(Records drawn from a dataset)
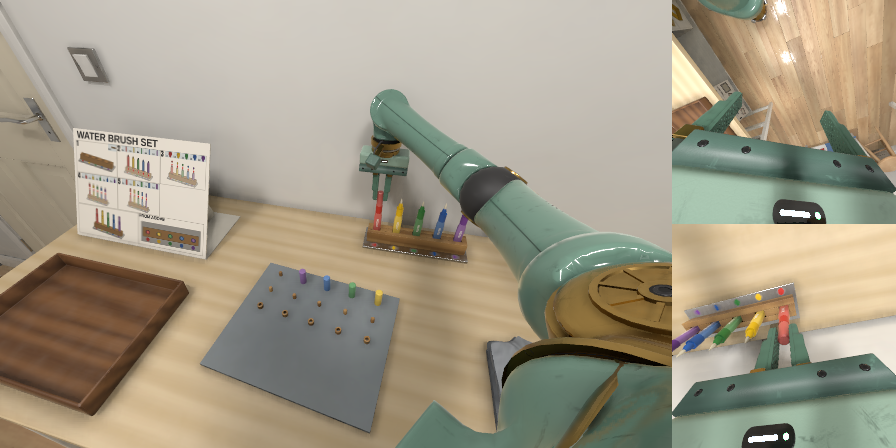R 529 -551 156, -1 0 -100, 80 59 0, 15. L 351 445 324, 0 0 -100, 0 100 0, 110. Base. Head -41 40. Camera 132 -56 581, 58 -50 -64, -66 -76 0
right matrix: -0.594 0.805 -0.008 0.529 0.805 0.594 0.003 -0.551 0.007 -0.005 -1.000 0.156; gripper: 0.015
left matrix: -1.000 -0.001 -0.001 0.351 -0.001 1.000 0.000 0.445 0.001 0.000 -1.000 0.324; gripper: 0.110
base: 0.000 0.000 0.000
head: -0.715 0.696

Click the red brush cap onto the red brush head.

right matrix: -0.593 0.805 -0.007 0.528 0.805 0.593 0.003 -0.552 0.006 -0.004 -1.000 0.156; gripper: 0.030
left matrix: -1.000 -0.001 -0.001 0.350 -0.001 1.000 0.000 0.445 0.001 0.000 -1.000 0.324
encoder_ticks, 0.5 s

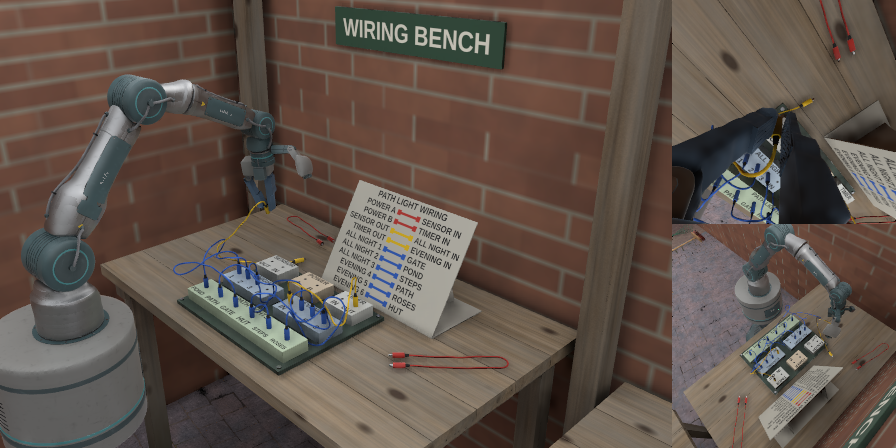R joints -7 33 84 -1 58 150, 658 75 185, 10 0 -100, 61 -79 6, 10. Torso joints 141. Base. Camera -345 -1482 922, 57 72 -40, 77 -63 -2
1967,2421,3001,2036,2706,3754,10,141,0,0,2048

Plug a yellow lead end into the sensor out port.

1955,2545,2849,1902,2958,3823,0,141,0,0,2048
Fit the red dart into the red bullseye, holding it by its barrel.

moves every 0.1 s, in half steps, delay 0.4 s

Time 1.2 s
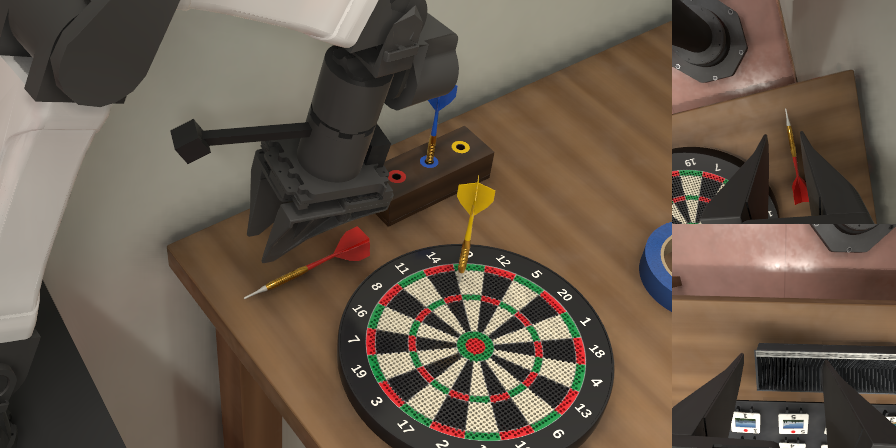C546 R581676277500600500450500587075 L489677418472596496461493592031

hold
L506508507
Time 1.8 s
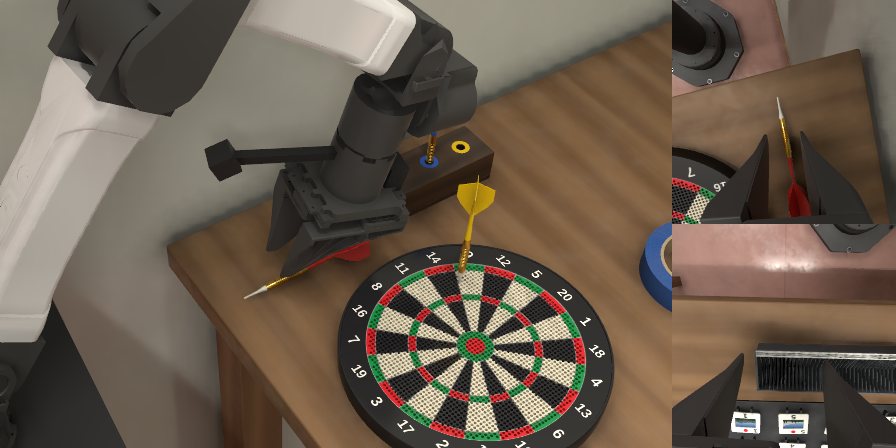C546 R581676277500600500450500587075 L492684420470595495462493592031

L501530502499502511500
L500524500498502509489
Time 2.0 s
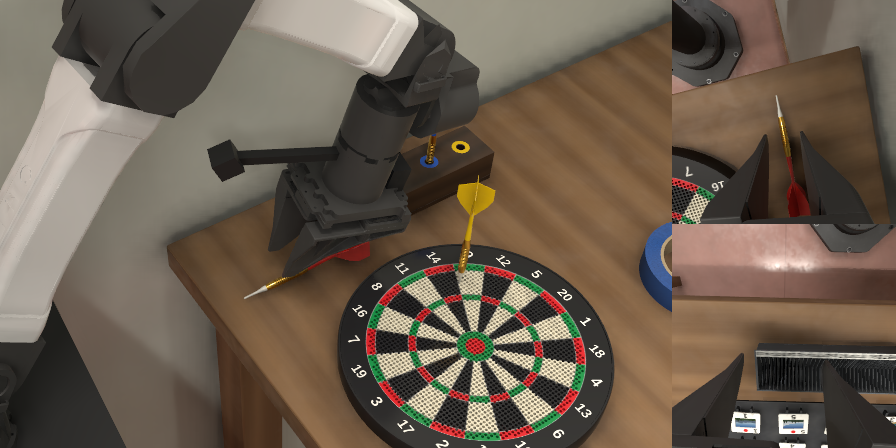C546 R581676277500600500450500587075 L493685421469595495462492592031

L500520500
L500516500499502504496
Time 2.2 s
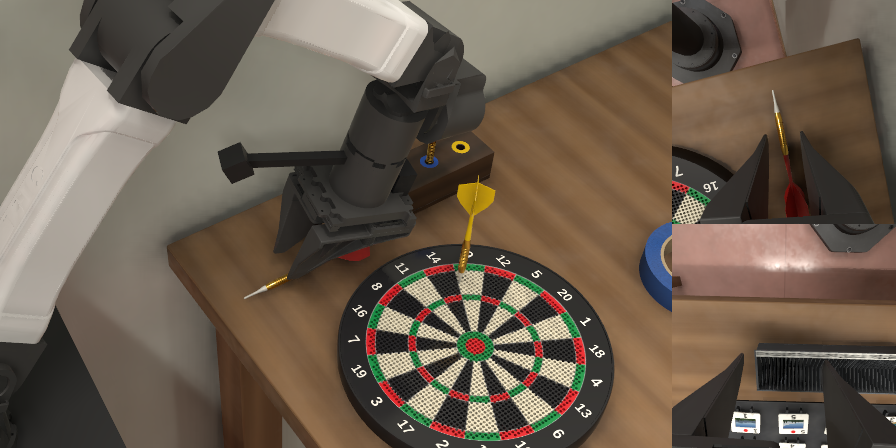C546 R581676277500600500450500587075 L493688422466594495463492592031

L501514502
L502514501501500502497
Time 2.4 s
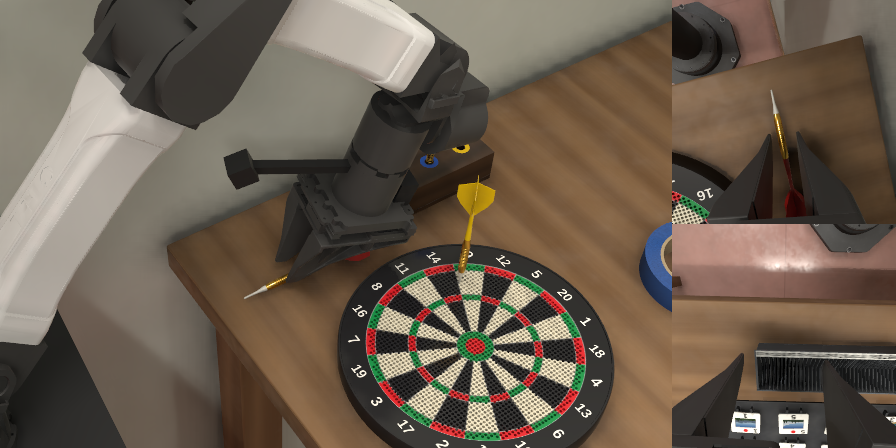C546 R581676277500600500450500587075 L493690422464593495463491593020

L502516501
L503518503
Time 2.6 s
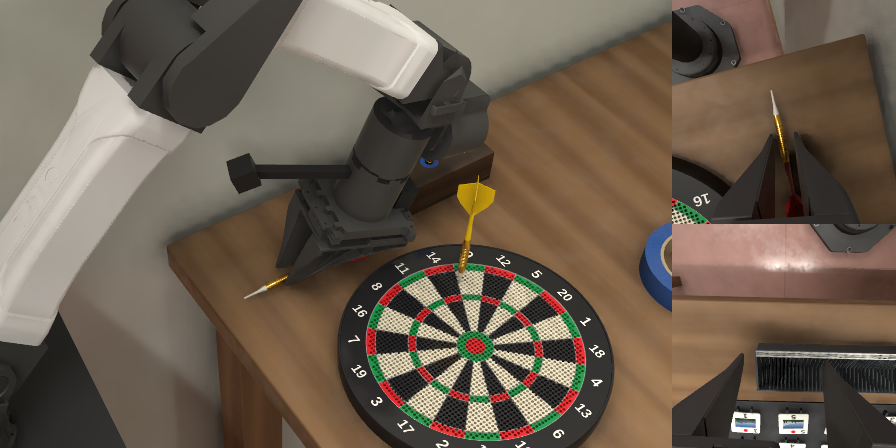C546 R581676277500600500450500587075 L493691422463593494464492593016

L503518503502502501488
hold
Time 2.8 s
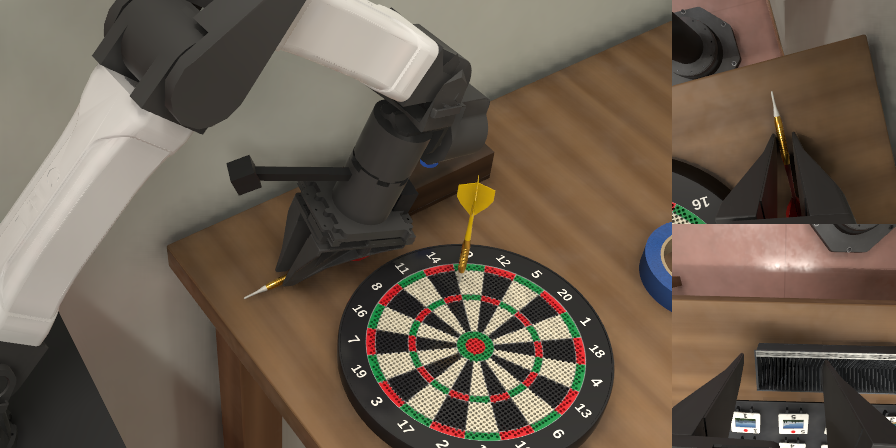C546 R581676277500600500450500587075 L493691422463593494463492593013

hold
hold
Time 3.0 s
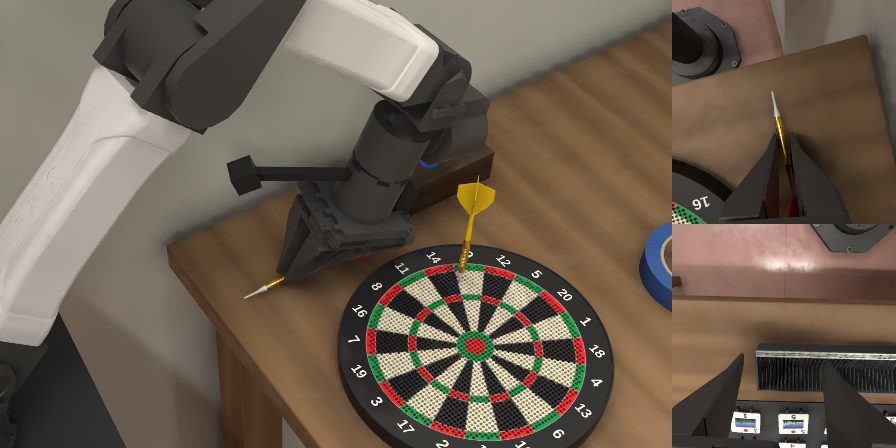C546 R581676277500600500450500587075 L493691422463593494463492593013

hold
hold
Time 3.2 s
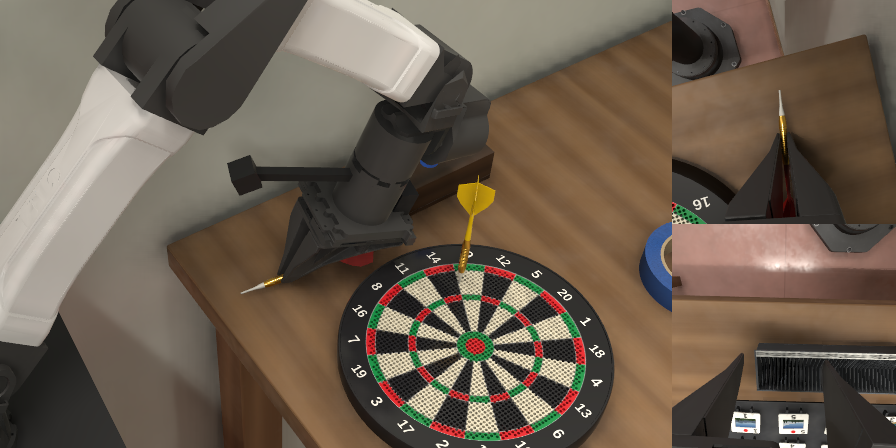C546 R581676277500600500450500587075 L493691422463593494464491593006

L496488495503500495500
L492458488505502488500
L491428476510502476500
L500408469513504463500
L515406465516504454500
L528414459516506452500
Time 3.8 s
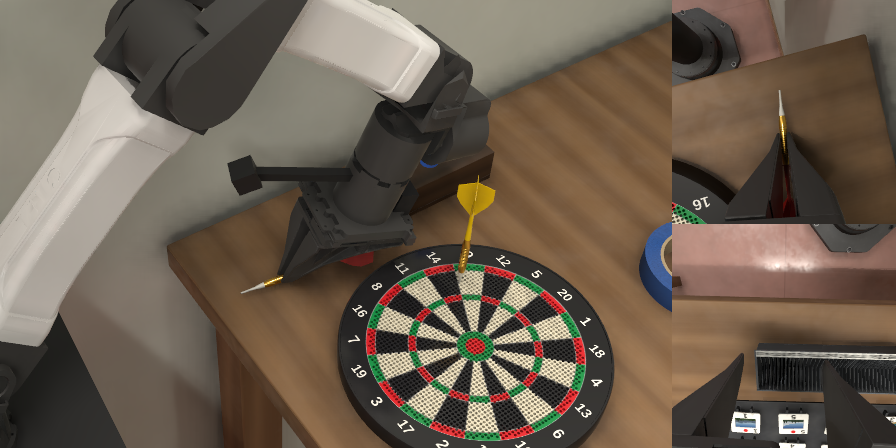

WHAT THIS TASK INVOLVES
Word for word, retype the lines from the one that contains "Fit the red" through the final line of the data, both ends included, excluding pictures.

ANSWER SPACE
Fit the red dart into the red bullseye, holding it by its barrel.

moves every 0.1 s, in half steps, delay 0.4 s

Time 1.2 s
C546 R581676277500600500450500587075 L489677418472596496461493592031

hold
L506508507
Time 1.8 s
C546 R581676277500600500450500587075 L492684420470595495462493592031

L501530502499502511500
L500524500498502509489
Time 2.0 s
C546 R581676277500600500450500587075 L493685421469595495462492592031

L500520500
L500516500499502504496
Time 2.2 s
C546 R581676277500600500450500587075 L493688422466594495463492592031

L501514502
L502514501501500502497
Time 2.4 s
C546 R581676277500600500450500587075 L493690422464593495463491593020

L502516501
L503518503
Time 2.6 s
C546 R581676277500600500450500587075 L493691422463593494464492593016

L503518503502502501488
hold
Time 2.8 s
C546 R581676277500600500450500587075 L493691422463593494463492593013

hold
hold
Time 3.0 s
C546 R581676277500600500450500587075 L493691422463593494463492593013

hold
hold
Time 3.2 s
C546 R581676277500600500450500587075 L493691422463593494464491593006

L496488495503500495500
L492458488505502488500
L491428476510502476500
L500408469513504463500
L515406465516504454500
L528414459516506452500
Time 3.8 s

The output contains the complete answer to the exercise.